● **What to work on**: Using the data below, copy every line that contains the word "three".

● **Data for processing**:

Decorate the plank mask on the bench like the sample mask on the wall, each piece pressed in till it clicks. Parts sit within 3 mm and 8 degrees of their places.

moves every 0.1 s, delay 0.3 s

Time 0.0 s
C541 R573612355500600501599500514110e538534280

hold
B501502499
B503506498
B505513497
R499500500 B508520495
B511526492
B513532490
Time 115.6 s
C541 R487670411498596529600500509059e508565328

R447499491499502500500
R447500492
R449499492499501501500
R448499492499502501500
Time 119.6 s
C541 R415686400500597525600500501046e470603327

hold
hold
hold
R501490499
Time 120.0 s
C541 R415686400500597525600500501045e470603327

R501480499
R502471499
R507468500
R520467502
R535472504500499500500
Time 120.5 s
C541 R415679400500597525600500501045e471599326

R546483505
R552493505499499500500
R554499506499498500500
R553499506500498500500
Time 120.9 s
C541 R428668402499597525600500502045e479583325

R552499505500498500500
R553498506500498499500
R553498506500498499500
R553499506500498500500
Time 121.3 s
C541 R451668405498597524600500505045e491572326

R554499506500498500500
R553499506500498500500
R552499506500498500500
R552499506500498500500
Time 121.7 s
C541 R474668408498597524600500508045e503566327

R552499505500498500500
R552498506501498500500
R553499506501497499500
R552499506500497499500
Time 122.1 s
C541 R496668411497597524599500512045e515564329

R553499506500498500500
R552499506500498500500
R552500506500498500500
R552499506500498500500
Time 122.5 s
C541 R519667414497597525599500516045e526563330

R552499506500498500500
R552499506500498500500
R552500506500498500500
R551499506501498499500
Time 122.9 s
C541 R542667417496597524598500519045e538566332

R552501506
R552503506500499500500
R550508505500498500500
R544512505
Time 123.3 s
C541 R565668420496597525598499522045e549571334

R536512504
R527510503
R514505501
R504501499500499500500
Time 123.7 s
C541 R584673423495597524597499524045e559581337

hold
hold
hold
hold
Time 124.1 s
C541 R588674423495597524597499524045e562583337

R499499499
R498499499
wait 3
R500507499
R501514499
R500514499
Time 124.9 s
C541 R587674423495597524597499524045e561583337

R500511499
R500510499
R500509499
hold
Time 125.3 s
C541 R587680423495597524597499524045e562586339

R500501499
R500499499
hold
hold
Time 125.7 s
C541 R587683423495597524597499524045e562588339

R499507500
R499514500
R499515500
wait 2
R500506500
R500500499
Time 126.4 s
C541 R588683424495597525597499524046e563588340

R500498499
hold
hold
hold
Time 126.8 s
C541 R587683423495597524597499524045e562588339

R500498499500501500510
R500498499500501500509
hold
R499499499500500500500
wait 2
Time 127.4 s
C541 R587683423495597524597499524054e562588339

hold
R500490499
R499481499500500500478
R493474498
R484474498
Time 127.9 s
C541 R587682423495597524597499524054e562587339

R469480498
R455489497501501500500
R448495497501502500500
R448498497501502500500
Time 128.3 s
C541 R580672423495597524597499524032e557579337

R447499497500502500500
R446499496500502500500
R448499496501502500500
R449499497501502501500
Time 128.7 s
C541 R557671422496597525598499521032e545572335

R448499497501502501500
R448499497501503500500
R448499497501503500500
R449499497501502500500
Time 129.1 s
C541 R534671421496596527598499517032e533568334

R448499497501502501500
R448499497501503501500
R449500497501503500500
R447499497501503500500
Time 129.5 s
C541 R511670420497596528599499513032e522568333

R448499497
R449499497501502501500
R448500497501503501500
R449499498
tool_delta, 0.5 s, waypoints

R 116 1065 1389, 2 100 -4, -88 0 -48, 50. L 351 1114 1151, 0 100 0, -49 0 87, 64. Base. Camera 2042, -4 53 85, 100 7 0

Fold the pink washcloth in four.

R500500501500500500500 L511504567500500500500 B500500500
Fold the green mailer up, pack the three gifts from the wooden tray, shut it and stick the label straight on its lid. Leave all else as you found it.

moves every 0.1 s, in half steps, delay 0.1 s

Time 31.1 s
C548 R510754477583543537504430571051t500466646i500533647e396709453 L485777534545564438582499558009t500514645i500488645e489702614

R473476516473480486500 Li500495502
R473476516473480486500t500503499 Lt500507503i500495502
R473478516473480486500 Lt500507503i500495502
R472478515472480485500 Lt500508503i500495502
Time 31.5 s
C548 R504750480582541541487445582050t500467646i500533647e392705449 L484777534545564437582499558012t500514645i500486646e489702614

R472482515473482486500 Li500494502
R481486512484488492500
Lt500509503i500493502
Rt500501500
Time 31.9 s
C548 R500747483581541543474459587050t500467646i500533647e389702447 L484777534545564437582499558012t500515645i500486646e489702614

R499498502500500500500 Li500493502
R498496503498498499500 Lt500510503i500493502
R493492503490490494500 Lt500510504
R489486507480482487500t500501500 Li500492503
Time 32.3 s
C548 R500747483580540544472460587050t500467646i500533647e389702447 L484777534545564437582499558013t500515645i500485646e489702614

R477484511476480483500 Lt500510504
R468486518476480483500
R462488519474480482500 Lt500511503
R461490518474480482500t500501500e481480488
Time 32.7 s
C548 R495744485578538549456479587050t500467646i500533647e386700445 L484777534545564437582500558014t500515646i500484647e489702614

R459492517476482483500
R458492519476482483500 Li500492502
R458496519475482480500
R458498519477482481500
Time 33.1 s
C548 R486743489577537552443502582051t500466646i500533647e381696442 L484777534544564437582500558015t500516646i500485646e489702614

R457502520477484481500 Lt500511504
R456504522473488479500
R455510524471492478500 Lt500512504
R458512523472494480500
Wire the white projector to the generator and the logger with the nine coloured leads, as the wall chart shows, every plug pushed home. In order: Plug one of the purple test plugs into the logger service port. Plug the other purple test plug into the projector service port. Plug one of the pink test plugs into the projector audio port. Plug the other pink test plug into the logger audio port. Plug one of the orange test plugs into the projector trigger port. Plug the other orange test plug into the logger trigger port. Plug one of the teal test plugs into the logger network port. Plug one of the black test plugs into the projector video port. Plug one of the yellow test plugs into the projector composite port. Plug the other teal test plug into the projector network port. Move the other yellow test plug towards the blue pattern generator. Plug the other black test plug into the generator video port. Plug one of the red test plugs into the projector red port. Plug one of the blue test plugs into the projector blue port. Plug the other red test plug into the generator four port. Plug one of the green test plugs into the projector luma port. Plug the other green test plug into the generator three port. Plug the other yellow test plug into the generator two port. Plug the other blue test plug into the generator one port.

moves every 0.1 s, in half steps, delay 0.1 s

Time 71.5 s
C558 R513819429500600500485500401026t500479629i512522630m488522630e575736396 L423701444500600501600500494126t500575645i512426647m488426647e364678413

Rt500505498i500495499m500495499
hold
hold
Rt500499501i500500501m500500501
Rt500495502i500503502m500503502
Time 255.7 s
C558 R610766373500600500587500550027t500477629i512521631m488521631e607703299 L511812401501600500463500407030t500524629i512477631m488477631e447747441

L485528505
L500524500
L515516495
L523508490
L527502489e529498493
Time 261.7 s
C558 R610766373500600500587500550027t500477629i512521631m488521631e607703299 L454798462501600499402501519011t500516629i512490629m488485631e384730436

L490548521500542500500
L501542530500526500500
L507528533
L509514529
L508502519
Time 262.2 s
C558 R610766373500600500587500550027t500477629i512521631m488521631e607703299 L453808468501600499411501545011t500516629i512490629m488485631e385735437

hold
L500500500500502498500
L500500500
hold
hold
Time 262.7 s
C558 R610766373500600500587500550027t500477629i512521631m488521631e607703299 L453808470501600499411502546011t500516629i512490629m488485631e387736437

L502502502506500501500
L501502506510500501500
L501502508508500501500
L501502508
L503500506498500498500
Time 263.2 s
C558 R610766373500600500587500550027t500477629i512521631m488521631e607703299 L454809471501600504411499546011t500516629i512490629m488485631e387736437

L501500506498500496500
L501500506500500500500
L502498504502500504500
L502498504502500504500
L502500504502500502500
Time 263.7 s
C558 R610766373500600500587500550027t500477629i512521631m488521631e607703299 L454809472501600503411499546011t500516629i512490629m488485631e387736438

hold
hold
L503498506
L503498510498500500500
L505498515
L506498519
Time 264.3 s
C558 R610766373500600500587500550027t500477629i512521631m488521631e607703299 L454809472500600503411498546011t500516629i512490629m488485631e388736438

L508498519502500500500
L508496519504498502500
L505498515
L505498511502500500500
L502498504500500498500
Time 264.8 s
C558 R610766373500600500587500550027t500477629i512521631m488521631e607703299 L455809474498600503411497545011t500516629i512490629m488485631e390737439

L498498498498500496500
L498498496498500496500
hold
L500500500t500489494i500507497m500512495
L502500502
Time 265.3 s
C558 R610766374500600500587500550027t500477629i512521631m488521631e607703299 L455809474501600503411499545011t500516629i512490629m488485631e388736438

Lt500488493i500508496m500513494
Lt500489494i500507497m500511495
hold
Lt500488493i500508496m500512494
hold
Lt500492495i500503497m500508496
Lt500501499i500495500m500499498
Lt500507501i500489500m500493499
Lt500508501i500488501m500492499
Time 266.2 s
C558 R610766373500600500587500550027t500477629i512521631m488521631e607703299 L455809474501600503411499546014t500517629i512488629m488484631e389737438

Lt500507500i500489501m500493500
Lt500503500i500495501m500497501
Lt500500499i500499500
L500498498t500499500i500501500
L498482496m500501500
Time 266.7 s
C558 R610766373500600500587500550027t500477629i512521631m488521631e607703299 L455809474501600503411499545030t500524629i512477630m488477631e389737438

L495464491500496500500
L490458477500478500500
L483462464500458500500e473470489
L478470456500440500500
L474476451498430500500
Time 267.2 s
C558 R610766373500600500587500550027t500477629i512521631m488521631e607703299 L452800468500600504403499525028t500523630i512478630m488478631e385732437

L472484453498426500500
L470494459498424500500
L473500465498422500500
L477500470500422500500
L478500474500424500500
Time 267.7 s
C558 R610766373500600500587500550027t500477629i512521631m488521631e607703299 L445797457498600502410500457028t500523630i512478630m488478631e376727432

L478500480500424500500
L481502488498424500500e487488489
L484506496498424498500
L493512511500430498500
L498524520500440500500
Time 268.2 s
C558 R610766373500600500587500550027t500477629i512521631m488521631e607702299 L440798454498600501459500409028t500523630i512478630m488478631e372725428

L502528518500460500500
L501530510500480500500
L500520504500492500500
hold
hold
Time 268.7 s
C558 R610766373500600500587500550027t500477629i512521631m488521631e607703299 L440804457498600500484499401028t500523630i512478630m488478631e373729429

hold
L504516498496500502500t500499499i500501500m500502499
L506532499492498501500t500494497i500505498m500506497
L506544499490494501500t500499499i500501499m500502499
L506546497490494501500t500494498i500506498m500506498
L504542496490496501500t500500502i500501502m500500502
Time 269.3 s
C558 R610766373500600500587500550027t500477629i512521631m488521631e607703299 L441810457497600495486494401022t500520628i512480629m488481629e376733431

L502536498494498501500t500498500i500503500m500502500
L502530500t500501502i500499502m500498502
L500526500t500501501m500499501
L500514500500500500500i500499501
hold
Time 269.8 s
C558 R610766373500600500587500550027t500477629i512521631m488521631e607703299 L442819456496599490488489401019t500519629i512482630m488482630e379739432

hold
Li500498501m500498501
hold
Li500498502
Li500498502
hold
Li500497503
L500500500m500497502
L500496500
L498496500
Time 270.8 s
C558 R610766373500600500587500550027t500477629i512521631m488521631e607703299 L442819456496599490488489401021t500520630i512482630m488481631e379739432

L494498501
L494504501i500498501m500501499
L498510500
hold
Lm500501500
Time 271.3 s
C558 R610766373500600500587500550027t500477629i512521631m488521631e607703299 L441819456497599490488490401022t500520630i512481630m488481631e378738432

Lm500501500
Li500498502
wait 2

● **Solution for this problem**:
Fold the green mailer up, pack the three gifts from the wooden tray, shut it and stick the label straight on its lid. Leave all else as you found it.
Wire the white projector to the generator and the logger with the nine coloured leads, as the wall chart shows, every plug pushed home. In order: Plug one of the purple test plugs into the logger service port. Plug the other purple test plug into the projector service port. Plug one of the pink test plugs into the projector audio port. Plug the other pink test plug into the logger audio port. Plug one of the orange test plugs into the projector trigger port. Plug the other orange test plug into the logger trigger port. Plug one of the teal test plugs into the logger network port. Plug one of the black test plugs into the projector video port. Plug one of the yellow test plugs into the projector composite port. Plug the other teal test plug into the projector network port. Move the other yellow test plug towards the blue pattern generator. Plug the other black test plug into the generator video port. Plug one of the red test plugs into the projector red port. Plug one of the blue test plugs into the projector blue port. Plug the other red test plug into the generator four port. Plug one of the green test plugs into the projector luma port. Plug the other green test plug into the generator three port. Plug the other yellow test plug into the generator two port. Plug the other blue test plug into the generator one port.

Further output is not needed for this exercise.